А то глядят! А потом ещё ж: вот так моешься-моешься не в своей-то бане, и ррраз — электричество потухло! Авария гдей-то! Ну, полная темень! Поди ж разбери! Митяй-то рядом как заорал! «Серёня, — кричит, — ты где, меня ктой-то моет!» Я дак прям за руку ковой-то поймал. Ну, точно: ктой-то пива перепил — такое спутать!.. Путаник… Я того наощупь отвел под душ-то ледяной — остудил… Орал-то шибко, а свет дали — не знаю, кто и был… Не поедем больше, неа. А мы ж летом-то в речке моемся. С Тилькой вместе! О-о! Вот ты рассказать-то всё не даешь! …Давай Тильку-то помянем. Не чокаемся… Она у меня — главная беда года. Тилька… Уж как мы с ней… Моя аж ревновала… А что? Собака ж всё понимает и молчит… А моя?!! Наоборот же всё!! …Не, она баба добрая, но уж с Тилькой-то, наверное, не сравнишь ведь!
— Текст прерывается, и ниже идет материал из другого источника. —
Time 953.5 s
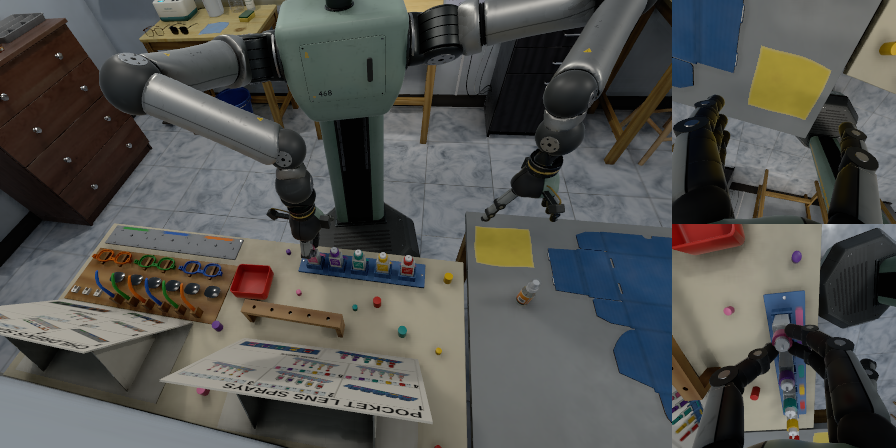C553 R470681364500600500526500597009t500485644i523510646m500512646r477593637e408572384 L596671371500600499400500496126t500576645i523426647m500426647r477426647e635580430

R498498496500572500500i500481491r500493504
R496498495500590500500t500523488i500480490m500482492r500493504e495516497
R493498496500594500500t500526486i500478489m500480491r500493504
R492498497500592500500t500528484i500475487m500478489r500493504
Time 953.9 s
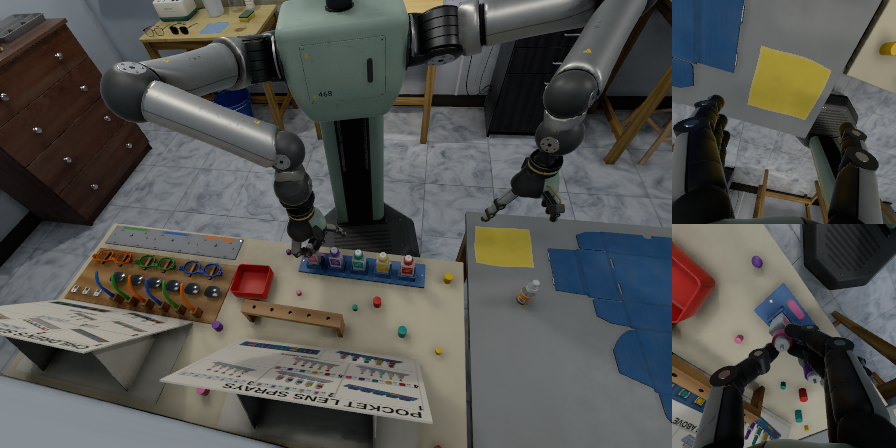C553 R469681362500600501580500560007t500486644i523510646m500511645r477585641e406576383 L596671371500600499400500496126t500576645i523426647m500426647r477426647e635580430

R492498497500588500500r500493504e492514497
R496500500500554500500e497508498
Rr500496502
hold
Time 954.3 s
…В общем, сидим мы с Митяем на бережку, Тилька рядом… А тут Ахася нарисовался! Помнишь его… Беда… Идет, на нашу бутылку зыркает… и к нам! Представляешь!? Протягивает мне из кармана сухарь: «Вижу, говорит, кушаете, а без хлебца!» А у самого аж руки трясутся! От щедрости… Ну, Митяй его и послал… А тот с утра вдетый… Схватились. Митяй ему надавал, да в речке и искупал. Ну, тот обиделся, разделся, да и стал дальше купаться… обиженный. А нам и плевать, мы сидим… и забыли про Ахасю-то… А поднялись: одежда на берегу, а Ахаси-то не видать! Ну, мы: «утоп!» Разделись, стали искать… Я — у берега, я ж не плаваю, а Митяй ныряет. И ни фига! А Митяй говорит: «Теперь меня посодют. За Ахасю. Я ж его, говорит, халявщика, с чувством мудохал…»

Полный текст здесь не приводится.